Innovation predicts higher profits and stock returns

February 16, 2021

A large-scale study of the link between innovation and financial performance in Australian companies has found more innovative companies post higher future profits and stock returns.

The findings highlight the significant financial benefits of innovation for companies, which in turn supports job creation and economic growth.

The study, conducted by Dr Anna Bedford, Dr Le Ma, Dr Nelson Ma and Kristina Vojvoda from the University of Technology Sydney, examined patent registrations from 1296 ASX-listed companies between 1997 and 2018.

They matched patent data with financial and market information and found the most innovative firms experienced 1.95% higher yearly growth in profitability compared to non-innovative firms.

"Despite calls for more innovation to promote economic growth in Australia, to reduce the reliance on commodities and tourism, there was a lack the evidence on whether innovation generates greater financial returns," says Dr Bedford.

"Evidence of a strong link between patent filings and future earnings should encourage businesses to invest in innovation. The findings also provide a strong argument for the Australian government to develop further incentives to support corporate innovation," she says.

Using a new source of data from the Australian Patent Office, the researchers found nearly half of the Australian companies in the study had no patents listed, while 618 were in the "low" category, 48 were in the "middle" and 31 in the "high" category.

The researchers have now developed a first-ever Australian listed firms' patent database, publicly available on the UTS website, to facilitate future studies on Australia's innovation and expand understanding of innovation by Australian firms.

Compared to US firms, Australian companies were less innovative, made smaller investments in R&D, and had fewer patents, despite being a similar size, the study found.

In 2019, IP Australia received a total of 29,758 standard patent applications while 621,453 patent applications were received by the US Patent and Trademark Office.

Australia currently ranks 23rd in the world on the Global Innovation Index, and a disappointing 59th for "innovation efficiency" - a measure of how well research is translated into commercial outcomes.

Criticism has been levelled at Australia's current R&D tax incentive scheme as being ineffective, with calls for the government to increase direct funding for innovation through grant programs.

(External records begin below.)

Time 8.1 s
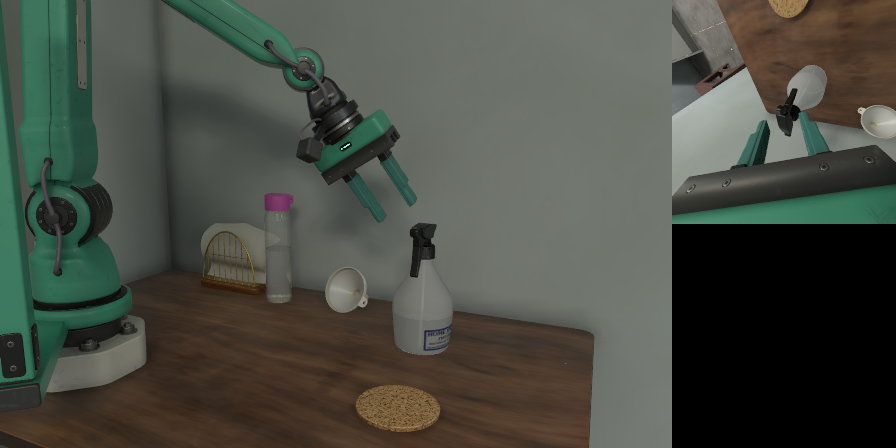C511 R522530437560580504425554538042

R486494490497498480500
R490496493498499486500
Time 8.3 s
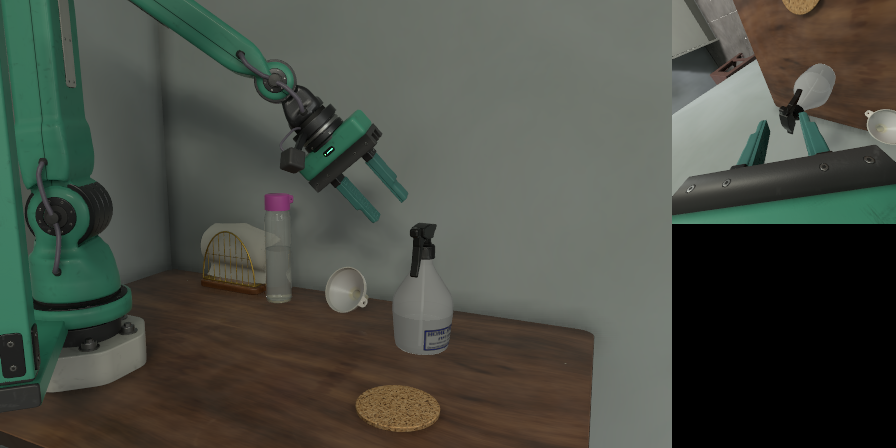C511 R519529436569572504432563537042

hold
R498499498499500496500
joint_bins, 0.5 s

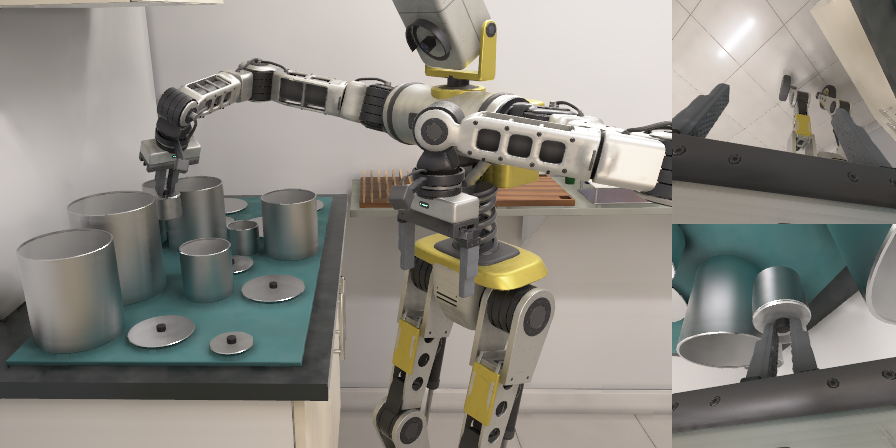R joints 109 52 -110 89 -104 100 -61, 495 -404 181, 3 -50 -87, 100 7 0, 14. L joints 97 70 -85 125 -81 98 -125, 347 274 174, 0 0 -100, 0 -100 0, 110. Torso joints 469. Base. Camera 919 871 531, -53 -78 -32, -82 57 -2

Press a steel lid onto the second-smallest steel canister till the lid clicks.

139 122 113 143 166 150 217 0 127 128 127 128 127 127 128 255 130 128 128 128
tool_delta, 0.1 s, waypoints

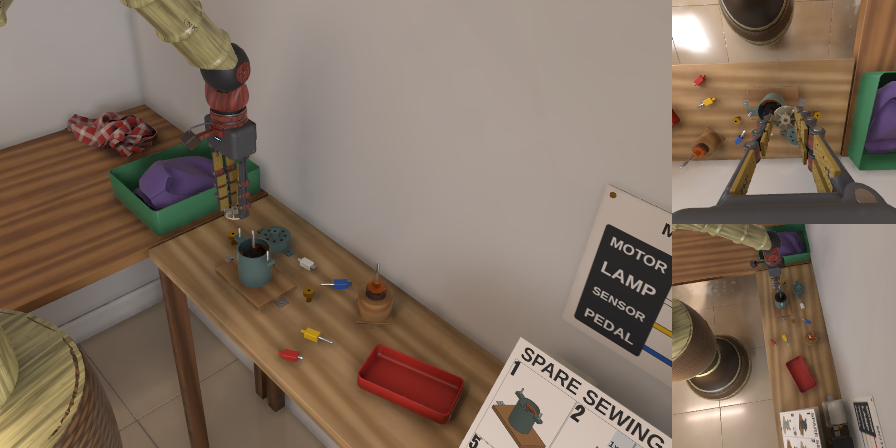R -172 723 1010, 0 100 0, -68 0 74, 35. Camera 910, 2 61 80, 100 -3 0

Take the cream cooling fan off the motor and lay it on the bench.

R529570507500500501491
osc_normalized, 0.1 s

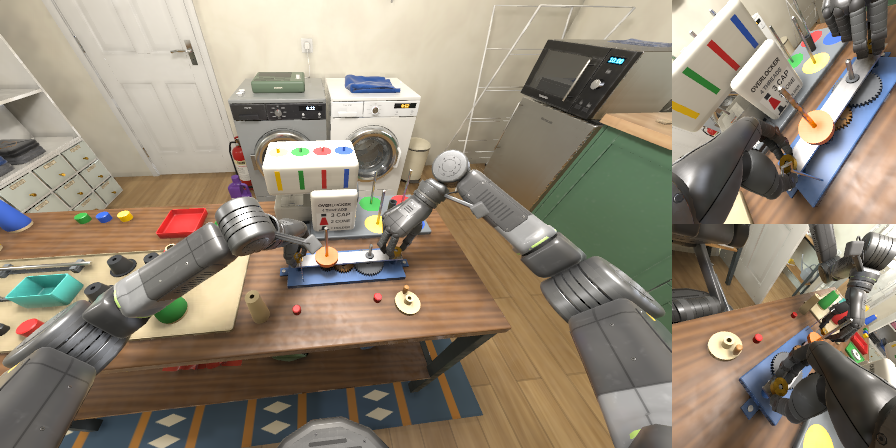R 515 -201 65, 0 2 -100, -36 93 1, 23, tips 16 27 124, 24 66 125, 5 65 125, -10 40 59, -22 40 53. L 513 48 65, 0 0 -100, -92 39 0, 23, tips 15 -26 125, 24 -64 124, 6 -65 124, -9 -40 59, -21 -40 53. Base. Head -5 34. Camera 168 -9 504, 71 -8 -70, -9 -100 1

The researchers also looked at how company innovation activities are perceived and valued by investors, and whether investors are able to price in future gains from innovation. Investor behaviour is important because it can influence innovation strategy.

"While research from the US suggested investors are not good at pricing future gains from innovation, our study showed Australian investors are better able to understand the competitive advantage of innovation and factor this into share prices," says Dr Le Ma.

"This is likely due to the relatively limited patent filings activities taking place in Australia, and the two-tier patenting systems that distinguishes between ground-breaking and incremental innovations," she says.

The study findings highlight the need for firms to communicate their innovation pipeline with investors, and for a clear and accessible patent database.

"Our research shows the importance of a patenting system that can facilitate investors' understanding of corporate innovation, however Australia's two-tier patenting system is currently being phased out, which could hinder access," says Dr Ma.
The study 'Future profitability and stock returns of innovative firms in Australia' is published in the Pacific Basin Finance Journal.